SLEEP | 5 MIN READ
14 Mar How to Find the Best Sleep Position for Your Health
Sometimes it seems finding the best sleep position can be as elusive as capturing a unicorn. Especially on those nights when you think you’ve done everything right to set yourself up for a great night’s sleep, but you still find yourself tossing and turning.
Most of us may have a favorite sleep position that helps us fall asleep initially, but we don’t stay in that same position all night. That’s because many of us are combination sleepers, meaning we change sleep positions throughout the night.
And here’s something many of us don’t realize: our preferred sleep position might be causing health problems or aggravating issues that we didn’t think were affected by the way we sleep. Here are some common sleep positions and their effect on the body:
The Side Sleeper
Did you know that more than 4 out of 10 people favor curling up on their side to sleep? It’s especially popular among women, who are twice as likely as men to sleep in this position. It also happens to be a good position for pregnant women because it prevents the uterus from pressing against the liver and improves circulation to the baby.
The side position allows the spine to rest in a neutral, state, aiding in a natural alignment that reduces pressure. Research says the side, or fetal, position could ward off Alzheimer’s or Parkinson’s. Even better in the side position is to allow yourself to stretch out a little – rather than curled up – to relax the back and open up the lungs to improve breathing.
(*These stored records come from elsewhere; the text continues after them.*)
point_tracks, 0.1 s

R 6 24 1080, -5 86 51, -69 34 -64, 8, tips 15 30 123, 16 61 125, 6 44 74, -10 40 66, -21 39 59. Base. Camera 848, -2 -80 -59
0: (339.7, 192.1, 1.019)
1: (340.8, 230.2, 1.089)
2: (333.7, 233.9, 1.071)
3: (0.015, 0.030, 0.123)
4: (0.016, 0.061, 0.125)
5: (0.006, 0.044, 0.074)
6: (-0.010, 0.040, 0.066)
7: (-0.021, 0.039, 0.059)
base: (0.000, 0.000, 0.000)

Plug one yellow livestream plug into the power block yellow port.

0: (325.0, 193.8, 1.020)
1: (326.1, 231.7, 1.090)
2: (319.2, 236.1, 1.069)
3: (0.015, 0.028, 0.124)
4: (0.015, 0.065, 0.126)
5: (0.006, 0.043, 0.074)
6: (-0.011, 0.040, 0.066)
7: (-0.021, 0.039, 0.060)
If you sleep on your side with arms down and back mostly straight, you’re a log sleeper. Sleep experts say this position can reduce sleep apnea as well as neck and back pain because the spine stays pretty much in alignment.
For a little more comfort and benefit to the body, place a soft pillow between the knees to prevent the back from twisting slightly.
Similar to the Log sleeper, the Soldier position is flat on the back with arms by the side. This position can cause snoring and is not good for folks who have sleep apnea or back issues. Snoring can disrupt your sleep and leads to thickening of the carotid artery which supplies blood to your brain, face and neck.
On the stomach with arms on either side of your head or tucked under the pillow, the freefall position can be bad news for the neck and low back, especially if the head is resting on a pillow. Spinal alignment is key to a healthy sleep position and the on-the-tummy position is hardest on spine. One way to reduce the stress on your neck (and spine) is to try a low loft or pillow, or position the pillow slightly under your forehead and sleep facing the mattress so you can breathe.
The Bottom Line
The reality is it’s very hard to break a habit and change your favorite sleep position even if you know it’s not great for your body. One important thing you can do is consider investing in a mattress that will help you alleviate issues. If your bed is firm, you might consider a more plush or hybrid mattress that adapts better to some of the common sleep positions. Also choose a new or additional pillow that will improve spinal alignment.